A fronte della tardiva notifica del ricorso alla controinteressata aggiudicataria dovuta a un iniziale errore nell’individuazione dell’effettivo domicilio, va riconosciuto l’errore scusabile (art.37 C.P.A.), essendo incolpevole la condotta del ricorrente il quale abbia tentato di notificare l’impugnativa avverso l’aggiudicazione presso la sede dell’aggiudicatario che era stata indicata dalla stessa stazione appaltante nell’ambito dell’avviso di aggiudicazione.
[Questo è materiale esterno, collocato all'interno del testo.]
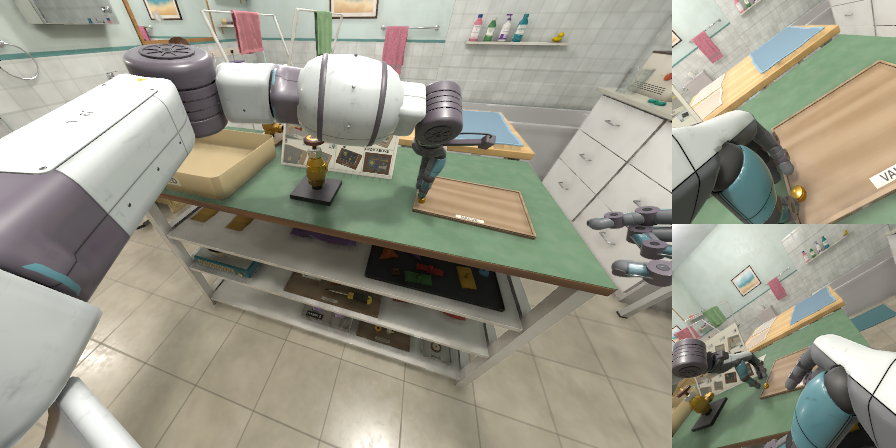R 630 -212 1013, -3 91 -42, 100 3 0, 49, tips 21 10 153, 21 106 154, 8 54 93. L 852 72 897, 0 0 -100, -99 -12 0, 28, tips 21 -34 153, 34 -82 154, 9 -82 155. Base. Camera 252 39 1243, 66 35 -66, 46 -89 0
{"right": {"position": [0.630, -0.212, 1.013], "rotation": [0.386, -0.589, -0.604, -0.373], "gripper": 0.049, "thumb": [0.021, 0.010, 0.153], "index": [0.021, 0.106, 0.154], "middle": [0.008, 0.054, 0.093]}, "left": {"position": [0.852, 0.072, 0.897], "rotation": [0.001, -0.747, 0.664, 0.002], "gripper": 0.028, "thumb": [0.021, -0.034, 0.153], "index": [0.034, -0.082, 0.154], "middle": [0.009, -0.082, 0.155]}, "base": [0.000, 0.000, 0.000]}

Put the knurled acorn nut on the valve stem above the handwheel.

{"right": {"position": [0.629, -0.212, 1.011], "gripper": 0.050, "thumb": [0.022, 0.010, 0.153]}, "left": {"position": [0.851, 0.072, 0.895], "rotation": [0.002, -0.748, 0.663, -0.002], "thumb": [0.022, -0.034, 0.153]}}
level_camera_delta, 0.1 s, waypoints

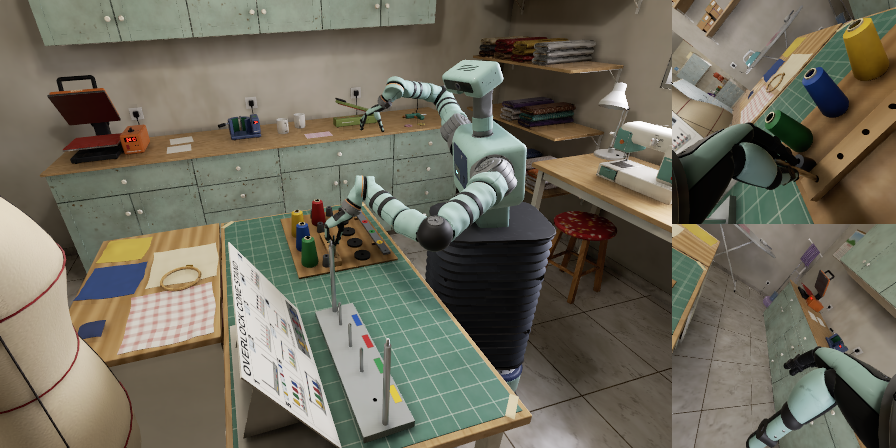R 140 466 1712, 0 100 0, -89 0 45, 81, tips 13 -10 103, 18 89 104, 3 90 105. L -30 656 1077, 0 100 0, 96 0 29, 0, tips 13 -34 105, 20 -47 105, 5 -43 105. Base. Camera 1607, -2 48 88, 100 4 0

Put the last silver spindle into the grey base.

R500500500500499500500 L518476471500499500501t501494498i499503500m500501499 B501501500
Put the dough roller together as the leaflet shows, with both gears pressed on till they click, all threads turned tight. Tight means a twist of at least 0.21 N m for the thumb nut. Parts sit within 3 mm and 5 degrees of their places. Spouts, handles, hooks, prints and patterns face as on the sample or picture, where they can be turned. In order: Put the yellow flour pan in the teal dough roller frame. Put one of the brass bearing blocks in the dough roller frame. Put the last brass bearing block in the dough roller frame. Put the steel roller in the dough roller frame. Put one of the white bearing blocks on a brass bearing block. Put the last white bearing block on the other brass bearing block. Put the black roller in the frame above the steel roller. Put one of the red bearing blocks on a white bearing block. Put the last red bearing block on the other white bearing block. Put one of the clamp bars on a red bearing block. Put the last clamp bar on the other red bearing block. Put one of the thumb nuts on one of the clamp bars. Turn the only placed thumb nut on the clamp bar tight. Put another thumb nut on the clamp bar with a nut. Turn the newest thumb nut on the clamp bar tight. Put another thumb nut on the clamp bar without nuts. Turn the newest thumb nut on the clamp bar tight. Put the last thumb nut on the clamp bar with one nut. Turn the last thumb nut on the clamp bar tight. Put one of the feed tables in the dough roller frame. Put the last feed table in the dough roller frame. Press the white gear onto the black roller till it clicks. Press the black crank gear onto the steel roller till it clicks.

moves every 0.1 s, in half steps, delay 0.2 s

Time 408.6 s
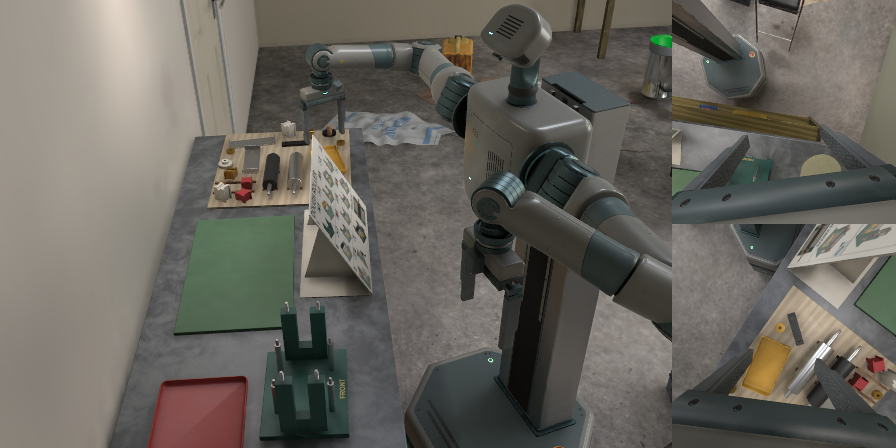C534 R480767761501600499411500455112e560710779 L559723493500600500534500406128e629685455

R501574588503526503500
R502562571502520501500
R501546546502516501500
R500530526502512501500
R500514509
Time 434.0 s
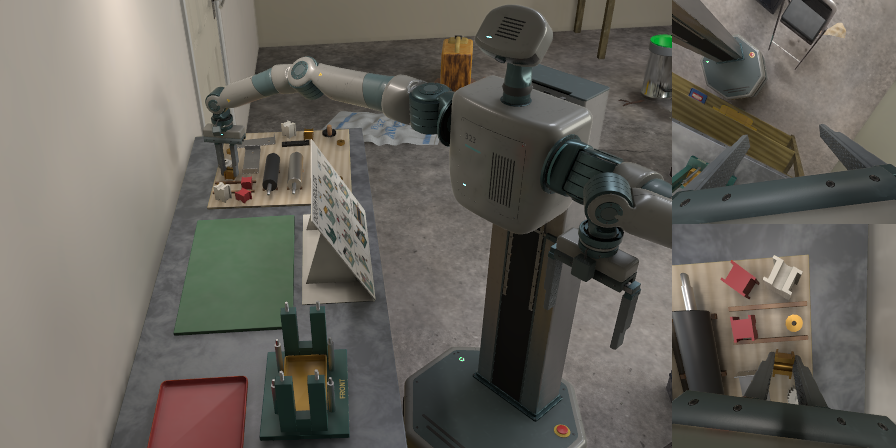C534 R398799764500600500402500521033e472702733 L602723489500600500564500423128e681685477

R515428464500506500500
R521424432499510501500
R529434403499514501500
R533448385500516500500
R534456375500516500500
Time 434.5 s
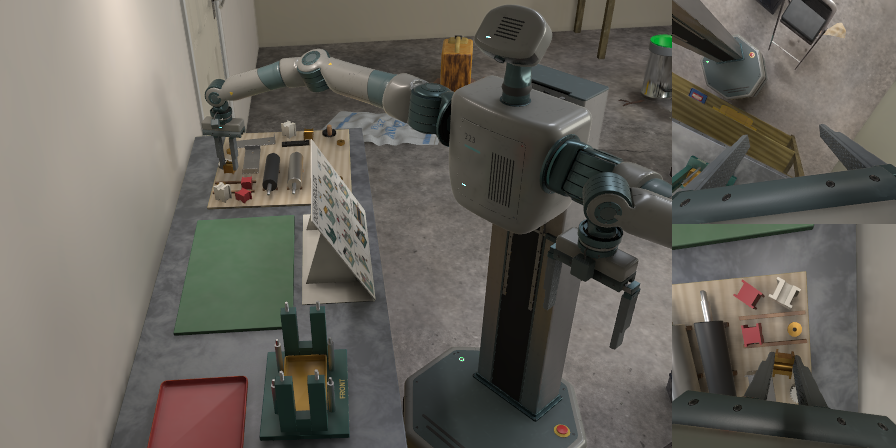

L’indicazione da parte della stazione appaltante (non solo della notifica tardivadenominazione, ma anche) dell’indirizzo dell’aggiudicatario non rappresenta un adempimento meramente formale, ma costituisce ottemperanza a uno specifico obbligo di legge che non può restare privo di conseguenze in termini concreti e anche ai fini processuali, assolvendo segnatamente allo scopo di fornire agli altri concorrenti le indicazioni necessarie per contestare (in particolare, in giudizio) l’intervenuta aggiudicazione. Nonostante emergano elementi che inducono a ravvisare una violazione del principio del contraddittorio in danno dell’aggiudicataria tale da disporre il rinvio al primo Giudice ai sensi dell’art.105 C.P.A., prevalenti ragioni sistematiche inducono a procedere comunque nell’esame nel merito dell’appello, in quanto, essendo l’appello stesso infondato nel merito, l’eventuale rinvio al primo Giudice (finalizzato a garantire le prerogative della controinteressata pretermessa in primo grado) sortirebbe paradossalmente un effetto svantaggioso in suo danno, riaprendo una vicenda processuale che può invece risolversi in modo vantaggioso per essa in entrambi i gradi di giudizio.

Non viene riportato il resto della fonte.